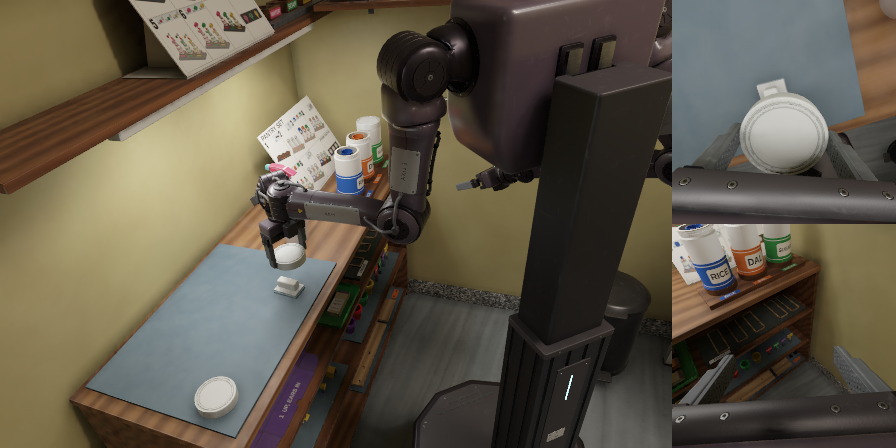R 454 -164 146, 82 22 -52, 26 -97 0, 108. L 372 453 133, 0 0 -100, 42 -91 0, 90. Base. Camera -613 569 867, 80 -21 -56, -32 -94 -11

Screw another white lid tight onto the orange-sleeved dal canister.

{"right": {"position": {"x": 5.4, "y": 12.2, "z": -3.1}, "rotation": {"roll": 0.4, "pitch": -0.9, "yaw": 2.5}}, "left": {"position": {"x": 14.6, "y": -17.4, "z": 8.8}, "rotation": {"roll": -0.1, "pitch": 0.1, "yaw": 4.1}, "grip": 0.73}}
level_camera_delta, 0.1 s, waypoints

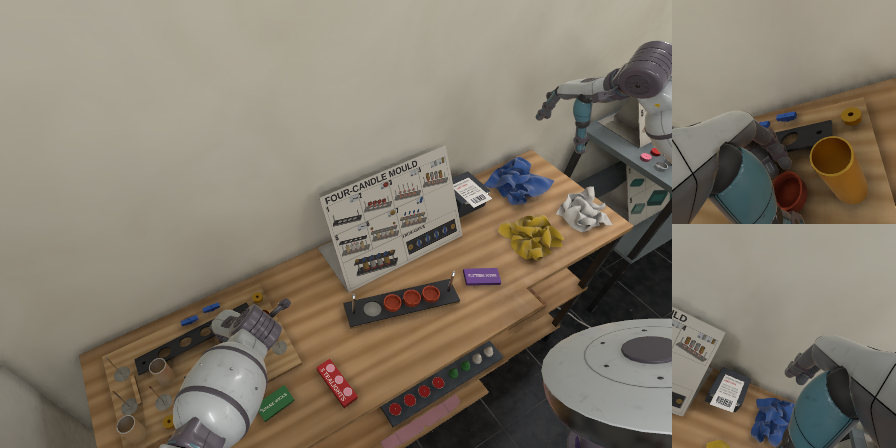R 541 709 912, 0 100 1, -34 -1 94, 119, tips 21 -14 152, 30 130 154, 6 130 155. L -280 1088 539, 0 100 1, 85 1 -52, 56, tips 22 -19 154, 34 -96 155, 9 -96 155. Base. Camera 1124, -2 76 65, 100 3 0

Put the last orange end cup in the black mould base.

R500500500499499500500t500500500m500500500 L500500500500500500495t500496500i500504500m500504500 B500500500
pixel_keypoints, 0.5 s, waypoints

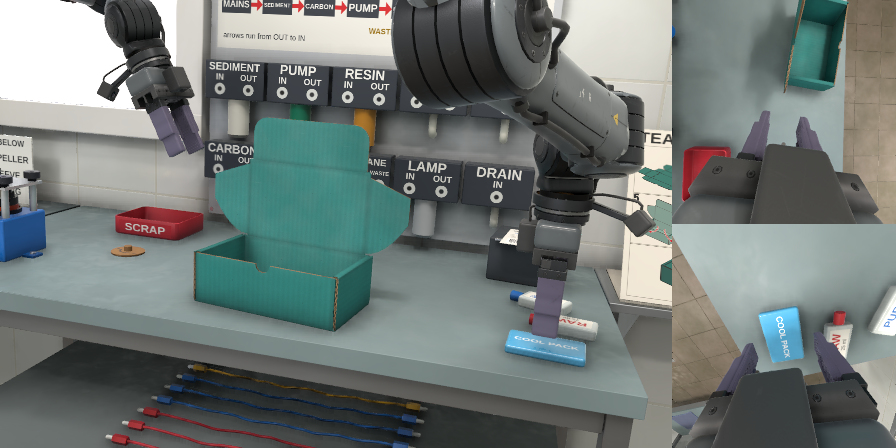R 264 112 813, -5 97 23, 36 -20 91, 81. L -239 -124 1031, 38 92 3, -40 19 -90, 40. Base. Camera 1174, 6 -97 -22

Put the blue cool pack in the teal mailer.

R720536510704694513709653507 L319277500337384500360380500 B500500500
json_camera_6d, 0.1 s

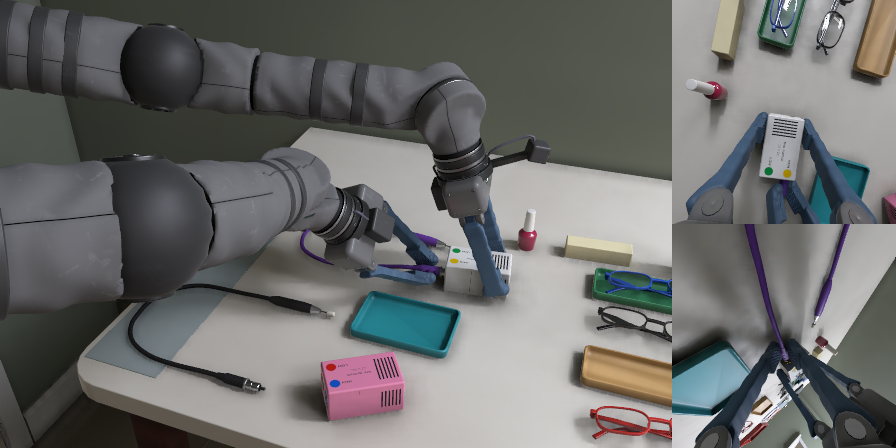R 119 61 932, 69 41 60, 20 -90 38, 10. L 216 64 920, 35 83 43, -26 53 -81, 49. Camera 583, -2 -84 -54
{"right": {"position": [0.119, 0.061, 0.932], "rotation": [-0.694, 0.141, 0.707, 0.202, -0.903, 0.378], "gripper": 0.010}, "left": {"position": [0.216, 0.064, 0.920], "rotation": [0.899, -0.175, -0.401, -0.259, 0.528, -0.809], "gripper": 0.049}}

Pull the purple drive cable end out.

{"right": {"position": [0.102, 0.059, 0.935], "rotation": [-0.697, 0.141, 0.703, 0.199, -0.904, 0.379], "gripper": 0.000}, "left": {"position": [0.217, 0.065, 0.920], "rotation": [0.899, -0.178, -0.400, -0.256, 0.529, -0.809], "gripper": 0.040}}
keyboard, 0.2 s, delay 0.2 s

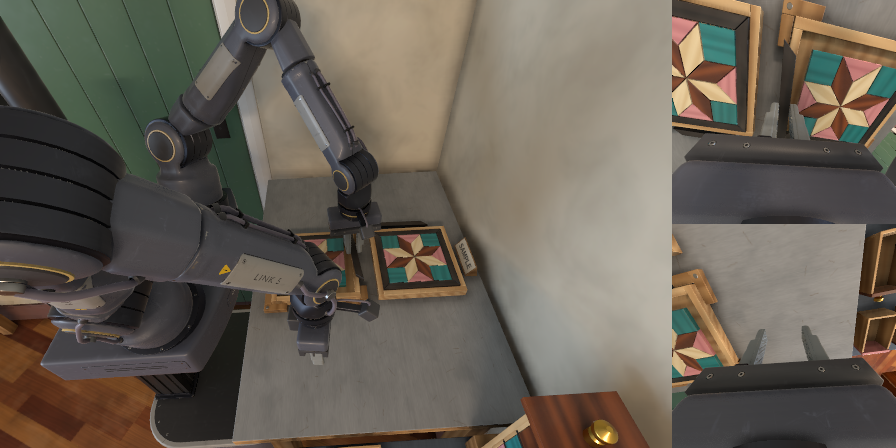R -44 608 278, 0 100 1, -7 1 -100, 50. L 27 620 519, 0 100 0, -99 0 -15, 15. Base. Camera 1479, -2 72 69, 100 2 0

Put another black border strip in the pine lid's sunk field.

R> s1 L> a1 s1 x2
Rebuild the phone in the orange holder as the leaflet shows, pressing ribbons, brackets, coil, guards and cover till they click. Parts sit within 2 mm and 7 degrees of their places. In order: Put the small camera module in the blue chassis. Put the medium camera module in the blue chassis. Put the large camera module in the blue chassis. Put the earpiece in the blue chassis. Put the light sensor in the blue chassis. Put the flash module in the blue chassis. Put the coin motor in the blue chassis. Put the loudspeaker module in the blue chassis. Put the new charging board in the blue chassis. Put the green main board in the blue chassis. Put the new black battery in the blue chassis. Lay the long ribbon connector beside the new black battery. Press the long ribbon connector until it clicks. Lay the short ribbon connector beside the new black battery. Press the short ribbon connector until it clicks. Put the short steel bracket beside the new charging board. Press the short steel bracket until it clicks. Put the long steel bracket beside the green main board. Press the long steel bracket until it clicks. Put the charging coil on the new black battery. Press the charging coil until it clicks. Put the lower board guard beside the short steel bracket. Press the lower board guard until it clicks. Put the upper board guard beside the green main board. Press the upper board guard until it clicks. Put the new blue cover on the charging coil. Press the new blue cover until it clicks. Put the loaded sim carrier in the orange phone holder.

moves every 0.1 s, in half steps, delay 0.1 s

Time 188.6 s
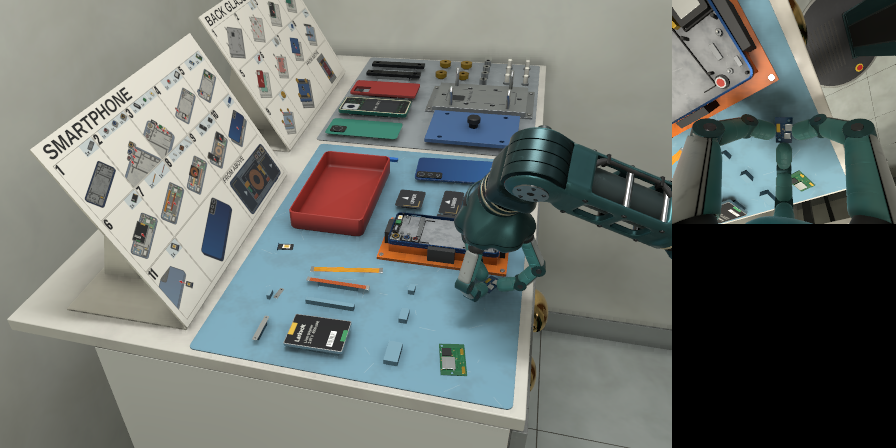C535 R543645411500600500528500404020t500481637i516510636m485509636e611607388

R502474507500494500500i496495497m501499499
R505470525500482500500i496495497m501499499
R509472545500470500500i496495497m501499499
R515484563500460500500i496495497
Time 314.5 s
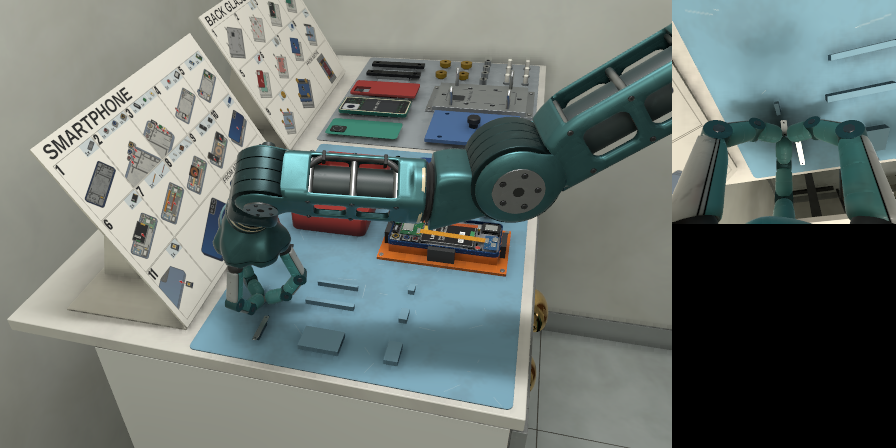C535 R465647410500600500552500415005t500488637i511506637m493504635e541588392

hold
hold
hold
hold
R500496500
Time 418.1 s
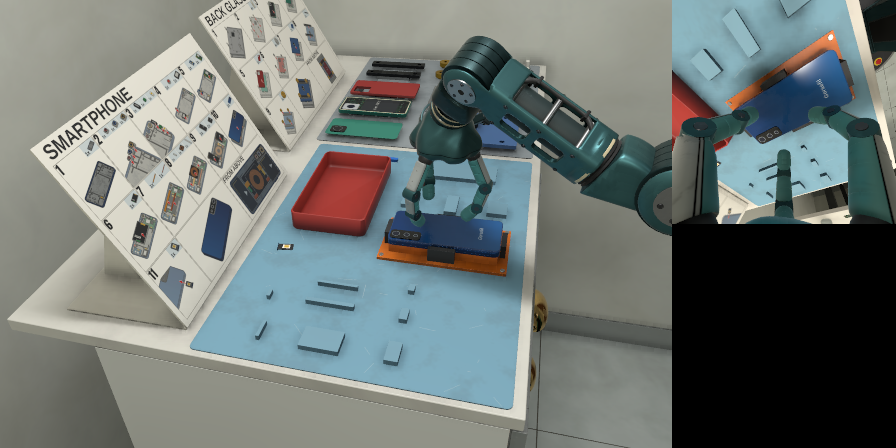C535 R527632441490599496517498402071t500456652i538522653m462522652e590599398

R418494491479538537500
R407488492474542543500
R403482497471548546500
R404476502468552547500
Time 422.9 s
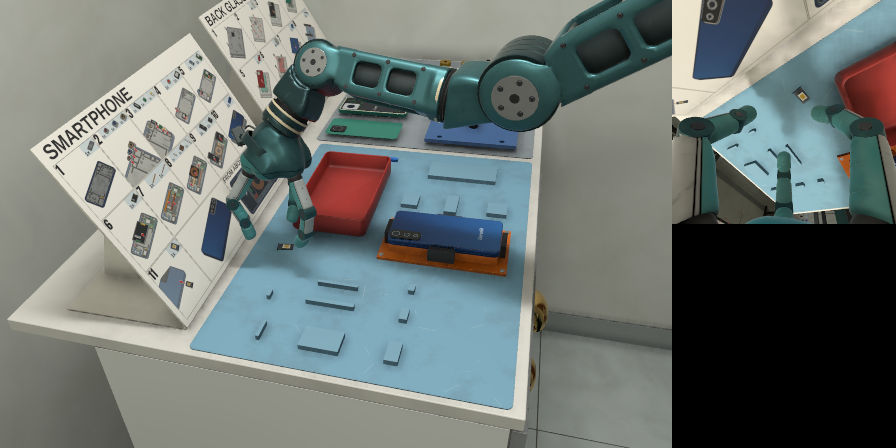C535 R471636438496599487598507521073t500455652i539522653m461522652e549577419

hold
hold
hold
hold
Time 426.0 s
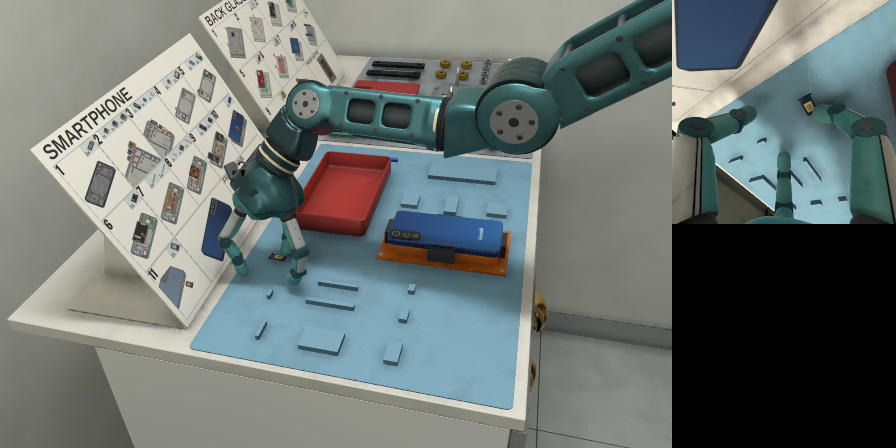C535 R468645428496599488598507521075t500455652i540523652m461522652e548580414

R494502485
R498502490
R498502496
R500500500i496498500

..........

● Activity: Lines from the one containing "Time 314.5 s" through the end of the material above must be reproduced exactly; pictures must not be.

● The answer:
Time 314.5 s
C535 R465647410500600500552500415005t500488637i511506637m493504635e541588392

hold
hold
hold
hold
R500496500
Time 418.1 s
C535 R527632441490599496517498402071t500456652i538522653m462522652e590599398

R418494491479538537500
R407488492474542543500
R403482497471548546500
R404476502468552547500
Time 422.9 s
C535 R471636438496599487598507521073t500455652i539522653m461522652e549577419

hold
hold
hold
hold
Time 426.0 s
C535 R468645428496599488598507521075t500455652i540523652m461522652e548580414

R494502485
R498502490
R498502496
R500500500i496498500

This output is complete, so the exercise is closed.